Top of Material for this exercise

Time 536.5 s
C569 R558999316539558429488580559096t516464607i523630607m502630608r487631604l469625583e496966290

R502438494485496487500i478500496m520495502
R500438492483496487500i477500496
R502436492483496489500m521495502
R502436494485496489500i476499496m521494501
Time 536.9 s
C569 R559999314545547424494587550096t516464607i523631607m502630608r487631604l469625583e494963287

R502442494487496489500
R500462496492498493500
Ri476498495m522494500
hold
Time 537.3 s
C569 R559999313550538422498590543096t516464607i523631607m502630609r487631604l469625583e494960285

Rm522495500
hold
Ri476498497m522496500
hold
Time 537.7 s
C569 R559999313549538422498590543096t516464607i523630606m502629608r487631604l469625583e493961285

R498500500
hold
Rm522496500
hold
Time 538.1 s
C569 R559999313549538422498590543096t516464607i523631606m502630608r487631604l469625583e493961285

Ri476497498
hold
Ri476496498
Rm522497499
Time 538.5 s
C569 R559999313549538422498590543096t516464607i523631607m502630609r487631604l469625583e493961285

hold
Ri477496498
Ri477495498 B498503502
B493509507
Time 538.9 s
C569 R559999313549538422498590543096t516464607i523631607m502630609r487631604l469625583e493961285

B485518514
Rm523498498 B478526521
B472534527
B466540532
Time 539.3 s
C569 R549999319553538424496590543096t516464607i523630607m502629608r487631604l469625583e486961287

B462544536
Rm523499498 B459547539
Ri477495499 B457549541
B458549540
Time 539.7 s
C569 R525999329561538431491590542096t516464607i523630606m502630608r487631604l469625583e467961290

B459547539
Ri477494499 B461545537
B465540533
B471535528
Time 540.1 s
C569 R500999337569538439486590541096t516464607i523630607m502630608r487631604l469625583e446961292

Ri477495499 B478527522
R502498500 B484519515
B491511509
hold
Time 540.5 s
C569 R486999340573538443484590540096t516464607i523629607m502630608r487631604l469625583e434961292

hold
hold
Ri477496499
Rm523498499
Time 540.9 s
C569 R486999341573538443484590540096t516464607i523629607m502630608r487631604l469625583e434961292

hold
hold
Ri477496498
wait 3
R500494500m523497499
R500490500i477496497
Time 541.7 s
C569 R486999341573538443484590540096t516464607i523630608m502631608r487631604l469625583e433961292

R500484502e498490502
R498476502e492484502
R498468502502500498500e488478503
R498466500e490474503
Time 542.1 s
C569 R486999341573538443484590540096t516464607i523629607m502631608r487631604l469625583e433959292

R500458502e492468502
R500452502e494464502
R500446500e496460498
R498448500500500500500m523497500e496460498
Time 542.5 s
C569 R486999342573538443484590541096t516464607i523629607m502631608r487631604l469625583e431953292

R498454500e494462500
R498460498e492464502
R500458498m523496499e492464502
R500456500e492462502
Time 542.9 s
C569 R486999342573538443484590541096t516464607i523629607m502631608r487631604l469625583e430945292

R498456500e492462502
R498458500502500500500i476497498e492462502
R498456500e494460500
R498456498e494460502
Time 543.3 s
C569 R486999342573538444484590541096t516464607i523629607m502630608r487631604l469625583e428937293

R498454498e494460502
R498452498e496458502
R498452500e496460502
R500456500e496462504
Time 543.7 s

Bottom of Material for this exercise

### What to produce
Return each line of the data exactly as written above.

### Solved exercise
Time 536.5 s
C569 R558999316539558429488580559096t516464607i523630607m502630608r487631604l469625583e496966290

R502438494485496487500i478500496m520495502
R500438492483496487500i477500496
R502436492483496489500m521495502
R502436494485496489500i476499496m521494501
Time 536.9 s
C569 R559999314545547424494587550096t516464607i523631607m502630608r487631604l469625583e494963287

R502442494487496489500
R500462496492498493500
Ri476498495m522494500
hold
Time 537.3 s
C569 R559999313550538422498590543096t516464607i523631607m502630609r487631604l469625583e494960285

Rm522495500
hold
Ri476498497m522496500
hold
Time 537.7 s
C569 R559999313549538422498590543096t516464607i523630606m502629608r487631604l469625583e493961285

R498500500
hold
Rm522496500
hold
Time 538.1 s
C569 R559999313549538422498590543096t516464607i523631606m502630608r487631604l469625583e493961285

Ri476497498
hold
Ri476496498
Rm522497499
Time 538.5 s
C569 R559999313549538422498590543096t516464607i523631607m502630609r487631604l469625583e493961285

hold
Ri477496498
Ri477495498 B498503502
B493509507
Time 538.9 s
C569 R559999313549538422498590543096t516464607i523631607m502630609r487631604l469625583e493961285

B485518514
Rm523498498 B478526521
B472534527
B466540532
Time 539.3 s
C569 R549999319553538424496590543096t516464607i523630607m502629608r487631604l469625583e486961287

B462544536
Rm523499498 B459547539
Ri477495499 B457549541
B458549540
Time 539.7 s
C569 R525999329561538431491590542096t516464607i523630606m502630608r487631604l469625583e467961290

B459547539
Ri477494499 B461545537
B465540533
B471535528
Time 540.1 s
C569 R500999337569538439486590541096t516464607i523630607m502630608r487631604l469625583e446961292

Ri477495499 B478527522
R502498500 B484519515
B491511509
hold
Time 540.5 s
C569 R486999340573538443484590540096t516464607i523629607m502630608r487631604l469625583e434961292

hold
hold
Ri477496499
Rm523498499
Time 540.9 s
C569 R486999341573538443484590540096t516464607i523629607m502630608r487631604l469625583e434961292

hold
hold
Ri477496498
wait 3
R500494500m523497499
R500490500i477496497
Time 541.7 s
C569 R486999341573538443484590540096t516464607i523630608m502631608r487631604l469625583e433961292

R500484502e498490502
R498476502e492484502
R498468502502500498500e488478503
R498466500e490474503
Time 542.1 s
C569 R486999341573538443484590540096t516464607i523629607m502631608r487631604l469625583e433959292

R500458502e492468502
R500452502e494464502
R500446500e496460498
R498448500500500500500m523497500e496460498
Time 542.5 s
C569 R486999342573538443484590541096t516464607i523629607m502631608r487631604l469625583e431953292

R498454500e494462500
R498460498e492464502
R500458498m523496499e492464502
R500456500e492462502
Time 542.9 s
C569 R486999342573538443484590541096t516464607i523629607m502631608r487631604l469625583e430945292

R498456500e492462502
R498458500502500500500i476497498e492462502
R498456500e494460500
R498456498e494460502
Time 543.3 s
C569 R486999342573538444484590541096t516464607i523629607m502630608r487631604l469625583e428937293

R498454498e494460502
R498452498e496458502
R498452500e496460502
R500456500e496462504
Time 543.7 s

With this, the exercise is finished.